Serve this sandwich with some balsamic glaze, marinara sauce and crushed red pepper chili flakes (plus a knife and fork!)
For more crazy veggie sandwich ideas check out: Eggplant and Halloumi Burgers, Everything Naan with Cilantro Chutney Cream Cheese, Dabeli Sliders with Pomegranate Relish
Eggplant Parm Caprese Grilled Cheese
- 1 eggplant sliced into ½ inch rounds
- 1 cup all purpose flour divided
- ¼ cup water
- 1 cup breadcrumbs
- ¼ cup parmesan cheese grated
- 1 tablespoon fresh parsley finely chopped
- 1 teaspoon red chili flakes
- salt & pepper
- cooking oil for frying eggplant slices
- 8 oz fresh mozzarella sliced
- 1 tomato sliced
- 10-12 basil leaves
- balsamic glaze for optional drizzle
- marinara sauce for optional dipping
For the Eggplant
- Set up 3 bowls for breading the eggplant slices: Bowl (1) ½ cup plain flour, Bowl (2) liquid station, water + flour (or you can use two beaten eggs), Bowl (3) seasoned breadcrumbs. For the liquid station: whisk together water and flour until a thick batter forms, you're looking for slightly thinner than a pancake batter consistency.For the seasoned breadcrumbs station: combine breadcrumbs, parmesan cheese, parsley and red chili flakes
- Dip each eggplant slice into plain all purpose flour, coat both sides. Next dip into the flour and water batter again coat on both sides. Last dip into the seasoned breadcrumbs and coat on both sides. Place the breaded eggplant slices on a baking sheet. Bread the remaining eggplant slices the same.

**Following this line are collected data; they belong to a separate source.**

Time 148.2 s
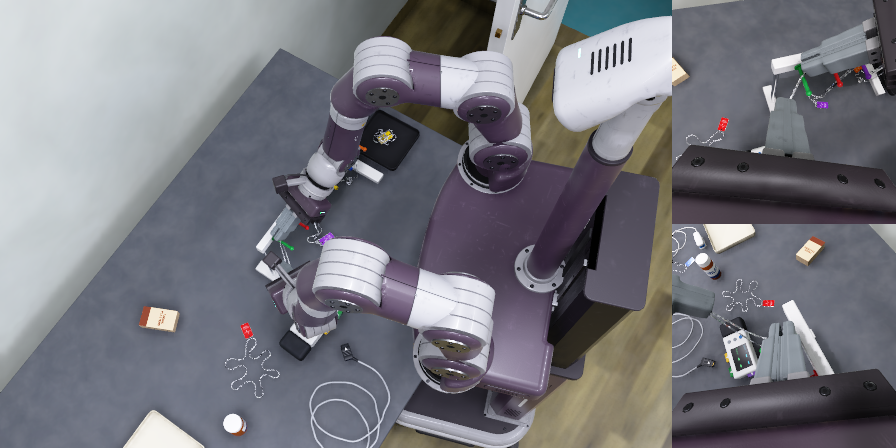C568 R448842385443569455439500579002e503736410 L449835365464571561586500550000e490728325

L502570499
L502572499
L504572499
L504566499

- Heat a deep skillet with cooking oil, you will need about 1 inch of oil. Once the oil has heated up, slowly add a few slices at a time of the breaded eggplant to the oil and fry until both sides are golden brown. Drain on a paper towel lined plate, continue to fry all of the remaining eggplant slices. Sprinkle all of the fried eggplant with a touch of salt.
Assemble the Sandwich
- Preheat oven to 350°F. Line a baking sheet with parchment paper. Lay out half of the fried eggplant rounds, top with fresh mozzerella slices, tomato slices, and basil leaves and then close the sandwiches with another eggplant round. Bake for about 10 minutes or until the cheese is melty.
- Serve with balsamic glaze and marinara sauce if desired.